Les médecins cherchent un donneur compatible dans l’entourage familial. Aucun membre de la famille ne correspond aux critères nécessaires.

C’est là que le nom de Gabriel refait surface. Six ans après avoir été chassé, on le contacte pour savoir s’il accepterait de passer des examens de compatibilité.

Couloir d'hôpital brésilien avant l'opération de greffe

Il dit oui, sans hésiter

Gabriel accepte immédiatement. Les résultats tombent : il est compatible avec son père. La greffe peut avoir lieu.

L’opération se déroule le mois dernier dans un hôpital public de l’État du Pernambouc, au nord-est du Brésil. Le rein est prélevé sur Gabriel puis transplanté chez son père.

Sur le plan médical, la greffe est un succès total. Le nouvel organe fonctionne normalement chez le receveur, qui entame sa convalescence.

Mais pour Gabriel, les jours qui suivent l’intervention vont tout faire basculer une seconde fois.

Les complications qui n’auraient jamais dû arriver

Juste après l’opération, Gabriel souffre d’une hémorragie interne. Son état se dégrade rapidement.

Une infection généralisée se déclare ensuite, aggravant une situation déjà critique. Ce type de complication post-opératoire reste rare mais documenté après un don d’organe, comme le montrent d’autres cas où des greffes de rein ont entraîné de graves infections chez le donneur.

Quelques jours après l’intervention qui a sauvé son père, Gabriel Barros meurt à l’âge de 22 ans.

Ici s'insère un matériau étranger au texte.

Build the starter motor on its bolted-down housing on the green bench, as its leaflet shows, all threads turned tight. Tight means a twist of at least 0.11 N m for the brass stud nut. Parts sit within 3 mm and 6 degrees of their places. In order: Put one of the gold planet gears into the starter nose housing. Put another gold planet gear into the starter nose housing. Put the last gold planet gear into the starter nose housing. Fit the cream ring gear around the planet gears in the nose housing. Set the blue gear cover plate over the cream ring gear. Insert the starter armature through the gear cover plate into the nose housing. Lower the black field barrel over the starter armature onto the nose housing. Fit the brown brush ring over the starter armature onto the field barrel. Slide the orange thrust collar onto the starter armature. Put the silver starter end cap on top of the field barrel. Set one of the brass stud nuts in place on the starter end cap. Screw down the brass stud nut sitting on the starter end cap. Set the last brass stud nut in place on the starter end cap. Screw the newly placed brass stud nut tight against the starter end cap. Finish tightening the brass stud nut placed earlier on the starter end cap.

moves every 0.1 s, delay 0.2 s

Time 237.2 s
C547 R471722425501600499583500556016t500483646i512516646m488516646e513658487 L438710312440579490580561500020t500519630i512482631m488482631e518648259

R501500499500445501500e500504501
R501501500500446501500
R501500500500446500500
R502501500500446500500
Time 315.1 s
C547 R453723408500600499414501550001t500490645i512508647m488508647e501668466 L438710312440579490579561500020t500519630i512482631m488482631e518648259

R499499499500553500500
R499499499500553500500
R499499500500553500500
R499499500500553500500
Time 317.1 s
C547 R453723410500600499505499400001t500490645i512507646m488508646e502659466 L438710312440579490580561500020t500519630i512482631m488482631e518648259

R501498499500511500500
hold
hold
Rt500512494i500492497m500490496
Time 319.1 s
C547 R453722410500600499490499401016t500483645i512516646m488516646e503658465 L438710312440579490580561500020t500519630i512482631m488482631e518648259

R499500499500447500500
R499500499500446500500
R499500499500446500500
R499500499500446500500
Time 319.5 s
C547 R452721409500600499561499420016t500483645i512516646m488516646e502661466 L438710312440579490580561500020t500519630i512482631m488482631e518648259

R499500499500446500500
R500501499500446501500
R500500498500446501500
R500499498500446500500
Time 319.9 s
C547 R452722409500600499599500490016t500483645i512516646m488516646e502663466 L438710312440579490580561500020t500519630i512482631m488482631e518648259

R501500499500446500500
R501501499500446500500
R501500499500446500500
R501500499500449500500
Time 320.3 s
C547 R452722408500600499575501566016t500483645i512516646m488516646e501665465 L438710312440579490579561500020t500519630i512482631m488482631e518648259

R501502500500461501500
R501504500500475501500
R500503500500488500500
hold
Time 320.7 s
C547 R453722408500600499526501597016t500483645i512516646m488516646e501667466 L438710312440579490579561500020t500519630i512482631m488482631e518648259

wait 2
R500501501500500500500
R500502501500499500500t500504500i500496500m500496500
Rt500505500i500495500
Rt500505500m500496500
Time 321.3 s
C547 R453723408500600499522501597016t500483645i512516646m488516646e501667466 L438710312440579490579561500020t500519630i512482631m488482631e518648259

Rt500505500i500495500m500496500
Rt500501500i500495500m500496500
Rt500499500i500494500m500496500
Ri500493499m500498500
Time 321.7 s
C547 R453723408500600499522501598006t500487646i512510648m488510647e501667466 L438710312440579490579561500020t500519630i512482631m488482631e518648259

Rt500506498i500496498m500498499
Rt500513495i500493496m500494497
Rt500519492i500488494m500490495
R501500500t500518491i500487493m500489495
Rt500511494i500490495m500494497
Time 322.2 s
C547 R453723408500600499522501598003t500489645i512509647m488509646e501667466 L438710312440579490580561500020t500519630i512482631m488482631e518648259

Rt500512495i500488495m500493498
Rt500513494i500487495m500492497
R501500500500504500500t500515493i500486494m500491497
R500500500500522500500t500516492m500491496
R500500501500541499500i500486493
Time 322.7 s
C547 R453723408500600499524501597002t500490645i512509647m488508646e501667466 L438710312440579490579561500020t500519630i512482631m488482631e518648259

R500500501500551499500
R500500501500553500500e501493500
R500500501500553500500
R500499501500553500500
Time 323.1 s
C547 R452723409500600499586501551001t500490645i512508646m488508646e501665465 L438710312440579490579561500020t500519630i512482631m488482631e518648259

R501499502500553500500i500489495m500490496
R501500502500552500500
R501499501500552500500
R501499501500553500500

Un père absent jusqu’à la fin

La nouvelle de la mort de Gabriel s’est répandue rapidement au Brésil, suscitant une vague d’émotion sur les réseaux sociaux. Beaucoup y voient le symbole d’un pardon total envers un parent qui n’avait rien fait pour le mériter.

Le père, lui, n’a assisté ni à la veillée funèbre ni à l’enterrement de son fils. Selon ses proches, il reste très affaibli par l’opération et se trouve encore sous surveillance médicale rapprochée.

Difficile de savoir aujourd’hui ce qu’il pense réellement du sacrifice de son fils. Une chose est sûre : Gabriel, lui, n’aura jamais eu l’occasion d’entendre des excuses.

Chambre d'hôpital vide après le décès de Gabriel Barros

Une histoire qui questionne bien au-delà du Brésil

Ce drame relance un débat plus large sur le rejet familial des personnes LGBT+, un phénomène loin d’être isolé dans le monde. Des associations rappellent régulièrement les conséquences psychologiques et sociales durables de ce type de rupture, souvent vécue dès l’adolescence.

Le geste de Gabriel, lui, restera comme un acte d’une générosité rare, offert à celui qui lui avait pourtant tout retiré.